ORIGEM DO RACIONALISMO
Os arianos da Europa, como ficou esclarecido, não possuíram
grandes ascendentes religiosos na sua formação primitiva,
em vista do senso prático que os caracterizou nos primeiros tempos
de sua organização.
O racionalismo de suas concepções, a tendência para
as ciências positivas e o amor pela hegemonia e liberdade são,
dessa maneira, elucidados dentro da análise dos seus primórdios.
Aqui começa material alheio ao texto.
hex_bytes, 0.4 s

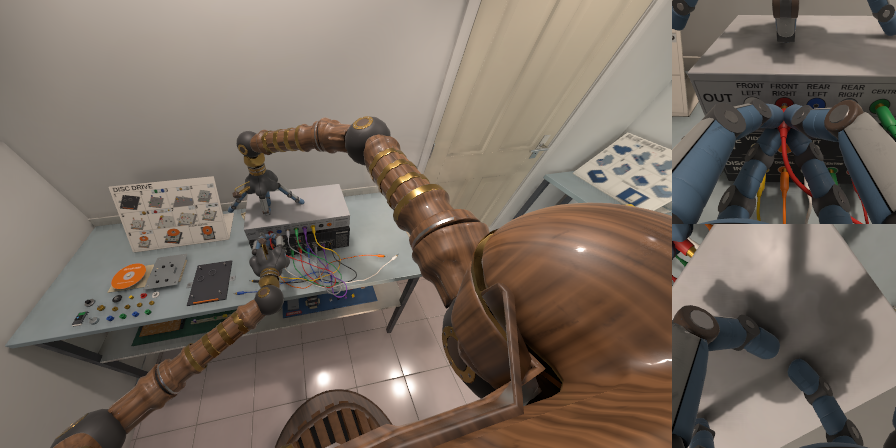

Em matéria de religião, quase todos os seus passos foram
orientados pelos povos semitas e hindus, mas, pelo cultivo da razão,
puderam aperfeiçoar a Ciência até às culminâncias
das conquistas modernas.
O mundo, se muitas vezes perdeu com as suas inquietações
e com as suas lutas renovadoras, muito lhes deve pela colaboração
decidida e sincera no labor do pensamento, em todas as épocas
e períodos evolutivos.
AS ADVERTÊNCIAS DO CRISTO
A sua confraternização com os terrícolas primários,
encontrados no seu caminho, constitui uma divida sagrada da Humanidade
para com os seus labores planetários.
O Senhor da semeadura e da seara não lhes desconhece essa grande
virtude e é por isso que as exortações de toda
natureza são por ele enviadas do Alto, nos tempos que correm,
às nações européias, a fim de que se preservem
do extermínio e da destruição terrestre, arrancando-as
do primitivismo para um elevado nível de aperfeiçoamento
nos grandes trabalhos construtivos da evolução global;
se erraram muito, foram igualmente muito sinceras, porque a sua inquietação
era por levantar um novo paraíso para si mesmas e para os homens
terrestres, com cujas famílias fraternizaram-se desde o princípio.
Faltaram-lhes os valores espirituais de uma perfeita base religiosa,
situação essa para a qual concorreram, inegavelmente,
na utilização do livre-arbítrio; mas o Cristo,
nas dolorosas transições deste século, há
de amparar-lhes as expressões mais dignas e mais puras, espiritualmente
falando, e, no momento psicológico das grandes transformações,
o fruto de suas atividades fecundas há de ser aproveitado, como
a semente nova, para a civilização do porvir.